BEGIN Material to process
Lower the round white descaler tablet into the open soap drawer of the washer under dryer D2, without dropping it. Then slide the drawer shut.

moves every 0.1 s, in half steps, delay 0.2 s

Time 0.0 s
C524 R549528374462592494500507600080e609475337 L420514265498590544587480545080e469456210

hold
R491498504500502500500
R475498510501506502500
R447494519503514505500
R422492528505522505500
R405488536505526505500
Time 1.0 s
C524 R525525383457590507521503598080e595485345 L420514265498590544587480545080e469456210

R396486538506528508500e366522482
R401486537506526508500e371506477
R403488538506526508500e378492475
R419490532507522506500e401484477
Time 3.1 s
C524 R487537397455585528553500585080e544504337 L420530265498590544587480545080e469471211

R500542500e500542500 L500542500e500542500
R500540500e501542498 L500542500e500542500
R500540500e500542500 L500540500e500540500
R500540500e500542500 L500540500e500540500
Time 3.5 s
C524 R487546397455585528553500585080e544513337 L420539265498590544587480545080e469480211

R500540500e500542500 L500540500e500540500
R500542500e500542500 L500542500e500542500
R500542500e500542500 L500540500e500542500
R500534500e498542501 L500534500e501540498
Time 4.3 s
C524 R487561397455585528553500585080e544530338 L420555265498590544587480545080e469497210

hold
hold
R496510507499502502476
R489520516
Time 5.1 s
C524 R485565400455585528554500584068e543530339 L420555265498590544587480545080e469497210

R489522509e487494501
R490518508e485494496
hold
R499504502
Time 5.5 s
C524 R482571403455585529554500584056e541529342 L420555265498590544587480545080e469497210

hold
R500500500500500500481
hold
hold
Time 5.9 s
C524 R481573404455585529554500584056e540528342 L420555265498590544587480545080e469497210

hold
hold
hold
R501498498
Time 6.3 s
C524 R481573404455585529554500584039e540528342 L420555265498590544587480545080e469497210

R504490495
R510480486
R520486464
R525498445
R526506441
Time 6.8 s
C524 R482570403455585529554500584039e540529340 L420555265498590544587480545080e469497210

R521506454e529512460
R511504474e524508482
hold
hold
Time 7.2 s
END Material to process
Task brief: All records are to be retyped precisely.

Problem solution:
Lower the round white descaler tablet into the open soap drawer of the washer under dryer D2, without dropping it. Then slide the drawer shut.

moves every 0.1 s, in half steps, delay 0.2 s

Time 0.0 s
C524 R549528374462592494500507600080e609475337 L420514265498590544587480545080e469456210

hold
R491498504500502500500
R475498510501506502500
R447494519503514505500
R422492528505522505500
R405488536505526505500
Time 1.0 s
C524 R525525383457590507521503598080e595485345 L420514265498590544587480545080e469456210

R396486538506528508500e366522482
R401486537506526508500e371506477
R403488538506526508500e378492475
R419490532507522506500e401484477
Time 3.1 s
C524 R487537397455585528553500585080e544504337 L420530265498590544587480545080e469471211

R500542500e500542500 L500542500e500542500
R500540500e501542498 L500542500e500542500
R500540500e500542500 L500540500e500540500
R500540500e500542500 L500540500e500540500
Time 3.5 s
C524 R487546397455585528553500585080e544513337 L420539265498590544587480545080e469480211

R500540500e500542500 L500540500e500540500
R500542500e500542500 L500542500e500542500
R500542500e500542500 L500540500e500542500
R500534500e498542501 L500534500e501540498
Time 4.3 s
C524 R487561397455585528553500585080e544530338 L420555265498590544587480545080e469497210

hold
hold
R496510507499502502476
R489520516
Time 5.1 s
C524 R485565400455585528554500584068e543530339 L420555265498590544587480545080e469497210

R489522509e487494501
R490518508e485494496
hold
R499504502
Time 5.5 s
C524 R482571403455585529554500584056e541529342 L420555265498590544587480545080e469497210

hold
R500500500500500500481
hold
hold
Time 5.9 s
C524 R481573404455585529554500584056e540528342 L420555265498590544587480545080e469497210

hold
hold
hold
R501498498
Time 6.3 s
C524 R481573404455585529554500584039e540528342 L420555265498590544587480545080e469497210

R504490495
R510480486
R520486464
R525498445
R526506441
Time 6.8 s
C524 R482570403455585529554500584039e540529340 L420555265498590544587480545080e469497210

R521506454e529512460
R511504474e524508482
hold
hold
Time 7.2 s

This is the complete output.